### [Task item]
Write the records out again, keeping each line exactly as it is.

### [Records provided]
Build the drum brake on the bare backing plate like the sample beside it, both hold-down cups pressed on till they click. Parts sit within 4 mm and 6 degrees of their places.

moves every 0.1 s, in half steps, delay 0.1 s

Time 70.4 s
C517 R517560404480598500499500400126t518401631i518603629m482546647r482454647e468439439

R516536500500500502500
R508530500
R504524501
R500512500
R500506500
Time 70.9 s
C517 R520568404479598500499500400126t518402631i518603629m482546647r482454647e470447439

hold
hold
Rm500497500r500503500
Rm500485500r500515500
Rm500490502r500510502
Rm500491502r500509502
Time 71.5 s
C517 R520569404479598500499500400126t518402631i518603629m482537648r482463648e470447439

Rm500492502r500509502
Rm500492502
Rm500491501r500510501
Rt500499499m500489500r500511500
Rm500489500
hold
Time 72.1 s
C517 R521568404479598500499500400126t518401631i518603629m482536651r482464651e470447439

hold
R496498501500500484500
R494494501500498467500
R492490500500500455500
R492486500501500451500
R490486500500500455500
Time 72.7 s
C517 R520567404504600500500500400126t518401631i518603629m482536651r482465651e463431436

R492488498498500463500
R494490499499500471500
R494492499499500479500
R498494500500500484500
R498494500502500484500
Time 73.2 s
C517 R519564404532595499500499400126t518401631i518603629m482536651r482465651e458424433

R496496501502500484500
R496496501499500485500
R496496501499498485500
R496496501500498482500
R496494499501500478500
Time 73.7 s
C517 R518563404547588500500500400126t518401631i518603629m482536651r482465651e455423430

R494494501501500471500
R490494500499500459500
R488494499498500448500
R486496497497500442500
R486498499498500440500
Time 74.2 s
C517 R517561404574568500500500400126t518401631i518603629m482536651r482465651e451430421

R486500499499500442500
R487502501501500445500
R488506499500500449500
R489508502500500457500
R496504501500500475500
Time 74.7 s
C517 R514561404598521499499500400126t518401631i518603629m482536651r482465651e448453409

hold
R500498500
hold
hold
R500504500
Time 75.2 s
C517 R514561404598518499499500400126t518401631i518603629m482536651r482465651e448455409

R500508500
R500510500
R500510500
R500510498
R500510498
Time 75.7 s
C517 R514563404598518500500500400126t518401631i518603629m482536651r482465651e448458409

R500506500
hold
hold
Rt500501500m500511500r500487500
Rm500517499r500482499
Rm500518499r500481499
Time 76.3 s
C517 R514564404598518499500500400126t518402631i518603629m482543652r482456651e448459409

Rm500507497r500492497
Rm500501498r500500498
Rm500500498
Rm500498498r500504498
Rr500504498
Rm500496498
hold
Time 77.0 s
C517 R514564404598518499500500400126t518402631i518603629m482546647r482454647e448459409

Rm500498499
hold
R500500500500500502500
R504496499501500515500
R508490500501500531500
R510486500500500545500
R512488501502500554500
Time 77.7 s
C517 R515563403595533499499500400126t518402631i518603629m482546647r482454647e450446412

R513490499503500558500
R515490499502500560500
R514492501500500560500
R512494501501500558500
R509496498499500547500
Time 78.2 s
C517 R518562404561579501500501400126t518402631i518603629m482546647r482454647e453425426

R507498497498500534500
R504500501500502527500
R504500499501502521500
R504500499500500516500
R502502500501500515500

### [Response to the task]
Build the drum brake on the bare backing plate like the sample beside it, both hold-down cups pressed on till they click. Parts sit within 4 mm and 6 degrees of their places.

moves every 0.1 s, in half steps, delay 0.1 s

Time 70.4 s
C517 R517560404480598500499500400126t518401631i518603629m482546647r482454647e468439439

R516536500500500502500
R508530500
R504524501
R500512500
R500506500
Time 70.9 s
C517 R520568404479598500499500400126t518402631i518603629m482546647r482454647e470447439

hold
hold
Rm500497500r500503500
Rm500485500r500515500
Rm500490502r500510502
Rm500491502r500509502
Time 71.5 s
C517 R520569404479598500499500400126t518402631i518603629m482537648r482463648e470447439

Rm500492502r500509502
Rm500492502
Rm500491501r500510501
Rt500499499m500489500r500511500
Rm500489500
hold
Time 72.1 s
C517 R521568404479598500499500400126t518401631i518603629m482536651r482464651e470447439

hold
R496498501500500484500
R494494501500498467500
R492490500500500455500
R492486500501500451500
R490486500500500455500
Time 72.7 s
C517 R520567404504600500500500400126t518401631i518603629m482536651r482465651e463431436

R492488498498500463500
R494490499499500471500
R494492499499500479500
R498494500500500484500
R498494500502500484500
Time 73.2 s
C517 R519564404532595499500499400126t518401631i518603629m482536651r482465651e458424433

R496496501502500484500
R496496501499500485500
R496496501499498485500
R496496501500498482500
R496494499501500478500
Time 73.7 s
C517 R518563404547588500500500400126t518401631i518603629m482536651r482465651e455423430

R494494501501500471500
R490494500499500459500
R488494499498500448500
R486496497497500442500
R486498499498500440500
Time 74.2 s
C517 R517561404574568500500500400126t518401631i518603629m482536651r482465651e451430421

R486500499499500442500
R487502501501500445500
R488506499500500449500
R489508502500500457500
R496504501500500475500
Time 74.7 s
C517 R514561404598521499499500400126t518401631i518603629m482536651r482465651e448453409

hold
R500498500
hold
hold
R500504500
Time 75.2 s
C517 R514561404598518499499500400126t518401631i518603629m482536651r482465651e448455409

R500508500
R500510500
R500510500
R500510498
R500510498
Time 75.7 s
C517 R514563404598518500500500400126t518401631i518603629m482536651r482465651e448458409

R500506500
hold
hold
Rt500501500m500511500r500487500
Rm500517499r500482499
Rm500518499r500481499
Time 76.3 s
C517 R514564404598518499500500400126t518402631i518603629m482543652r482456651e448459409

Rm500507497r500492497
Rm500501498r500500498
Rm500500498
Rm500498498r500504498
Rr500504498
Rm500496498
hold
Time 77.0 s
C517 R514564404598518499500500400126t518402631i518603629m482546647r482454647e448459409

Rm500498499
hold
R500500500500500502500
R504496499501500515500
R508490500501500531500
R510486500500500545500
R512488501502500554500
Time 77.7 s
C517 R515563403595533499499500400126t518402631i518603629m482546647r482454647e450446412

R513490499503500558500
R515490499502500560500
R514492501500500560500
R512494501501500558500
R509496498499500547500
Time 78.2 s
C517 R518562404561579501500501400126t518402631i518603629m482546647r482454647e453425426

R507498497498500534500
R504500501500502527500
R504500499501502521500
R504500499500500516500
R502502500501500515500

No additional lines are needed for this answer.